2. **Test LAN.** From another device on the same Wi‑Fi, reach
   `http://<Mac-LAN-IP>:<PORT>` and confirm the token is accepted.
3. **Set up a remote URL** (optional). Follow
   [Remote Access with Cloudflare Tunnel](remote-access-cloudflare.md) to get
   `https://micago.example.com`, then in **Connection Endpoints → Public /
   remote** paste the URL, **Save**, and click **Validate Public URL**. When it
   reads **Reachable**, Public is ready for pairing.
4. **Pair the Android client.** In **Client Setup**, choose the endpoint
   (**Auto** picks Public when reachable, else LAN, else Local), then **Show QR
   code** and scan it from the Android app — or **Copy setup JSON**. See
   [Android Client Connection](android-client-connection.md).
5. **Verify the WebSocket.** In the Android app, confirm the realtime connection
   shows **Connected** and that the debug panel lists incoming events.
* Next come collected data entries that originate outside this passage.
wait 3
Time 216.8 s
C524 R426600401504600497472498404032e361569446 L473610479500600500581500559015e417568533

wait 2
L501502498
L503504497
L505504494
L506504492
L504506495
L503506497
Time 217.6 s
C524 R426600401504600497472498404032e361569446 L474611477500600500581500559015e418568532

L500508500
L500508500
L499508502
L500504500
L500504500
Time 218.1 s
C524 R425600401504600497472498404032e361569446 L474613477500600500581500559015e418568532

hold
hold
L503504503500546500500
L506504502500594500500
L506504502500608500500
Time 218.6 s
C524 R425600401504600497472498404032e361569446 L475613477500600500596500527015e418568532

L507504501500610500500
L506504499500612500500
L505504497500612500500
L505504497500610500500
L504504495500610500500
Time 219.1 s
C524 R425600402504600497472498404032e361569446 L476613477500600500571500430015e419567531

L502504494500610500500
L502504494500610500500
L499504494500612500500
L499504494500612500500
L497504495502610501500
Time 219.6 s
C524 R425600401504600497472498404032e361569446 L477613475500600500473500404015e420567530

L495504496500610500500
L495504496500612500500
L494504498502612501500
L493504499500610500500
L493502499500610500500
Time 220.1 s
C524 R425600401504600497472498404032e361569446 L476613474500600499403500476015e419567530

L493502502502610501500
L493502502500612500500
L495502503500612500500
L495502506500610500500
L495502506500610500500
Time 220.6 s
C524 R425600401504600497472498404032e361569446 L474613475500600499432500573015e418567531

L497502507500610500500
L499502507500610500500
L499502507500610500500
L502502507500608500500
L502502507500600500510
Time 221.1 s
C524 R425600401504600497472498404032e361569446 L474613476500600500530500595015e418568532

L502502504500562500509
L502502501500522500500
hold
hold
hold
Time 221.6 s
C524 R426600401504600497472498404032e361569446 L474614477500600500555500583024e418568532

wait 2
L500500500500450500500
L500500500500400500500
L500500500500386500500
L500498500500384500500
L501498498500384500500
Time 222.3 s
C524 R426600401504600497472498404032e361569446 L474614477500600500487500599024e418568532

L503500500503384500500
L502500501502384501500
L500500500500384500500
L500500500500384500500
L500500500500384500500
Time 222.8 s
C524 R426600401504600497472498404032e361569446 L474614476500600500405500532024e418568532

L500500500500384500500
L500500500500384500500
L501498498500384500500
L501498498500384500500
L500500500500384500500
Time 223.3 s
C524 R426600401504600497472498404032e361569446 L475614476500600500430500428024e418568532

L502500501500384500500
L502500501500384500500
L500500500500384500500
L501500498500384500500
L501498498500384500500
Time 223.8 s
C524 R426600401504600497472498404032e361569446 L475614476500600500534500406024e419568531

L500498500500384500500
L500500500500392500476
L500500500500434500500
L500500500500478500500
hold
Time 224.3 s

For an exact, copy‑paste checklist of all of the above, see the
[Manual Test Flow](manual-test-flow.md).

## What success looks like

- The server's health check responds without a token.
- Your token is accepted by the auth check.
- The Android app shows **Connected** for the WebSocket and logs events in the
  debug panel.

If something does not work, each guide has a Troubleshooting section, and the
[Manual Test Flow](manual-test-flow.md) helps you find which step failed.